What are the risks of Atrial Fibrillation?

Stroke

The main risk associated with AF is stroke. This occurs because the atria are fibrillating and not beating in a co-ordinated way. The lack of sufficient contraction means that the blood in the atria becomes stagnant and can form clots. These clots can break off and travel anywhere in the body, but most worryingly, they can travel to the brain and cause a stroke.

Many healthcare professionals now use an assessment tool which has international recognition and approval: CHADS2 or CHA2DS2VASc.

CHADS2

Congestive heart disease 1 point
Hypertension                        1 point
Age (75 years +)                  1 point
Diabetes                                1 point
Stroke or previous TIA         2 points

Score

If you score 0 points and are aged under 65 years, you are at no risk of AF-related stroke. Therefore, there is no necessity to be on anticoagulant or antiplatelet treatment.

If you score 0 points and are aged over 65 years, you are at low risk of AF-related stroke. Therefore, there is no necessity to be on anticoagulant or antiplatelet treatment.
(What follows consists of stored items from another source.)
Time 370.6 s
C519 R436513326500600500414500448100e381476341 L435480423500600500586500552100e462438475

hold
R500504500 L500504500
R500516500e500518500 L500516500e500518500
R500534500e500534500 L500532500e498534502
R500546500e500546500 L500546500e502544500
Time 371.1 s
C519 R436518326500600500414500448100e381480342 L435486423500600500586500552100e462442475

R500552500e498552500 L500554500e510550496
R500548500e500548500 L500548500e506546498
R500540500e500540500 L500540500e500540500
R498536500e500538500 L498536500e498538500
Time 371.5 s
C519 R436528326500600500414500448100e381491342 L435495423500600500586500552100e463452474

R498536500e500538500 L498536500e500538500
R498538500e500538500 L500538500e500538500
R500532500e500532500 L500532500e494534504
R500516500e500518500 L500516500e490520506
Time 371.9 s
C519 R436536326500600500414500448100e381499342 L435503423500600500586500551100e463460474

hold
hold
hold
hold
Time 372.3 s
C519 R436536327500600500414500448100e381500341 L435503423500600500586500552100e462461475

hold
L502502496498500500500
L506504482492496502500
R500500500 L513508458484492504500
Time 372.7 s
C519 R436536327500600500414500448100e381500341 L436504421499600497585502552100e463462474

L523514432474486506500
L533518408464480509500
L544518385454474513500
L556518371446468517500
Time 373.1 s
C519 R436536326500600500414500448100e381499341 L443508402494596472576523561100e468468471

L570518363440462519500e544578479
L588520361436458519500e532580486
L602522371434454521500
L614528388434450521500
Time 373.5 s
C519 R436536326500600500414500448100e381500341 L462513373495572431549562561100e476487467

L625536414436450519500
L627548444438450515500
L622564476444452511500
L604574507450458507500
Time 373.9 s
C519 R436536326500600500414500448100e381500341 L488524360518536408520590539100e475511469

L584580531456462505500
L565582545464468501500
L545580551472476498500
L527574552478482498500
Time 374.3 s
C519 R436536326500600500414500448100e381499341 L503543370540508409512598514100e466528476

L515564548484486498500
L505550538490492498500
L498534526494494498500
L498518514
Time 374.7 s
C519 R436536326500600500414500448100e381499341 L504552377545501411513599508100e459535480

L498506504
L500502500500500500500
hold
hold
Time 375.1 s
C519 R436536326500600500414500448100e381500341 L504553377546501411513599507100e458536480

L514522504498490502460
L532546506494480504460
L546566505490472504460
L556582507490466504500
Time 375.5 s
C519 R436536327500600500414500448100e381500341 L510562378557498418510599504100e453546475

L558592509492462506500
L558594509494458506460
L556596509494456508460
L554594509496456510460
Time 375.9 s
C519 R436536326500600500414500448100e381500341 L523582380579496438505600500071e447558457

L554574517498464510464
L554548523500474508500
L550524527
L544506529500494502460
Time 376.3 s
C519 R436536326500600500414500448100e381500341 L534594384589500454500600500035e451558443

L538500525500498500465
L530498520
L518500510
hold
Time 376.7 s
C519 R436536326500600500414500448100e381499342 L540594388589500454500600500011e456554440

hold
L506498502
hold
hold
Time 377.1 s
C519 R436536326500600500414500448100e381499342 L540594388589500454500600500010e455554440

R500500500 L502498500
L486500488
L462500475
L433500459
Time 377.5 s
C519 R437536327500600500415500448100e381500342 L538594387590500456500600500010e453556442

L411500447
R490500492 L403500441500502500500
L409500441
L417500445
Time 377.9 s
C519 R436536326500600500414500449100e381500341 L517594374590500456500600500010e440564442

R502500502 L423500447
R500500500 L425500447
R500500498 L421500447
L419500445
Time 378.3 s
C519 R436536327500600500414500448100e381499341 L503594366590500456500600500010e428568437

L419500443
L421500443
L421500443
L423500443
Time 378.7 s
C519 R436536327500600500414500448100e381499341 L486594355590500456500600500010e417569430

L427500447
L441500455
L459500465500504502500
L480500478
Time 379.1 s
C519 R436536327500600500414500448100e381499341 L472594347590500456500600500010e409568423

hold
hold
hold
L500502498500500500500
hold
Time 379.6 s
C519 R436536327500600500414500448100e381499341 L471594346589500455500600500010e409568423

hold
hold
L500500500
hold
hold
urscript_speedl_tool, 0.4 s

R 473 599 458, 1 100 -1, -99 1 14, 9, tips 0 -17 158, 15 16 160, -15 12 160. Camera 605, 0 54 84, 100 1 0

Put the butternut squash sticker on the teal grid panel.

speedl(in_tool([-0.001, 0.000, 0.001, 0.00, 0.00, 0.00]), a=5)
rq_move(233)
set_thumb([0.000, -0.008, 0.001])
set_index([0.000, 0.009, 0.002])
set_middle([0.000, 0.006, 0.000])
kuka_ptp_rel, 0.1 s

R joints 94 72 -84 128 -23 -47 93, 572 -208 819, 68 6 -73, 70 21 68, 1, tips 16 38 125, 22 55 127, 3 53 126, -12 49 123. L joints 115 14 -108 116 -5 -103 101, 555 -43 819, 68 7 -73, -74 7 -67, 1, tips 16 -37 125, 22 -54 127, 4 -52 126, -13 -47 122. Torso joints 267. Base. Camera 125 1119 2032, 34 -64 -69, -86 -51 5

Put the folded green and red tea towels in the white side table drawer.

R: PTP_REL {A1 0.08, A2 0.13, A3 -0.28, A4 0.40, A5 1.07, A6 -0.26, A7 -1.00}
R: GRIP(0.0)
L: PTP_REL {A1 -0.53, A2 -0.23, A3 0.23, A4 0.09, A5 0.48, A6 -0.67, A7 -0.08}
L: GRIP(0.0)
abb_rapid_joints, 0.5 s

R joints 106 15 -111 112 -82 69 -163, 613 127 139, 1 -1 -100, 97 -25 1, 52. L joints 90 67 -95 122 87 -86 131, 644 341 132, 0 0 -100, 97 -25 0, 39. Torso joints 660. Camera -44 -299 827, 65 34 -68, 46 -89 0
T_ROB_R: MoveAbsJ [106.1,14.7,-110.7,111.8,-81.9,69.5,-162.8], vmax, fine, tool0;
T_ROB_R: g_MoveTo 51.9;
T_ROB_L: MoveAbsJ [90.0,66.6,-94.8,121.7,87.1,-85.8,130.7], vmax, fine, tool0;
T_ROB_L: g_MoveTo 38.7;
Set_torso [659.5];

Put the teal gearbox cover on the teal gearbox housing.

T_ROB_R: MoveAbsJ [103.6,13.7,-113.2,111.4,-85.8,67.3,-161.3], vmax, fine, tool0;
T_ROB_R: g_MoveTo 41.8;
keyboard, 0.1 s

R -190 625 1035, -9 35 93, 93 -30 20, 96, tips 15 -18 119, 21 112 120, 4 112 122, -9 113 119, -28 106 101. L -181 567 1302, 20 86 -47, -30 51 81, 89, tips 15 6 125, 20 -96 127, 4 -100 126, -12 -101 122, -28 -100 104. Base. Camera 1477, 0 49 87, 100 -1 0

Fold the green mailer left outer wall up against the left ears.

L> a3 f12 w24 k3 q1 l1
If you score 1 point, you are moderate risk of AF-related stroke. Therefore, you might be considered for treatment, depending on other factors such as your age.

If you score 2 points, your are at high risk of AF-related stroke. Therefore, you should be considered for anticoagulant treatment.

CHA2DS2VASc (developed since 2010)

Congestive heart disease 1 point
Hypertension                        1 point
Age (75 years +)                  2 points
Diabetes                                1 point
Stroke or previous TIA         2 points
Vascular heart disease      1 point
Age (65-74 years)                1 point
Sex category (female)         1 point

Score

If you score 0 points, you are low risk. Therefore anticoagulant or antiplatelet treatment is not necessary.

If you score 1 point, you are at moderate risk. Therefore, you should be considered for treatment.

If you score 2 points or more, you are at high risk. Therefore, anticoagulant treatment is recommended.

Professor Ben Freedman, Prof. of Cardiology, Concord Hospital and spokesperson for AF Association Australia, raised awareness AF and highlights a diagnostic device that can screen for AF during World Heart Rhythm Week 2012:

Heart Failure

Having an uncontrolled heart rate for long periods of time (weeks or months) can damage the heart and you should check with your doctor that your heart rate is controlled adequately. In extreme cases, often when the rate is very fast or when it happens in a damaged heart, AF can cause heart failure, which means that the heart becomes weak, as a result of the rapid rhythm. As the heart weakens, blood flows back into the lungs and affects the normal breathing pattern.

AF is also associated with a slightly increased risk of death although this is a very small risk and generally AF is not considered a life threatening disease in its own right. Why AF is associated with increased risk of death is not understood.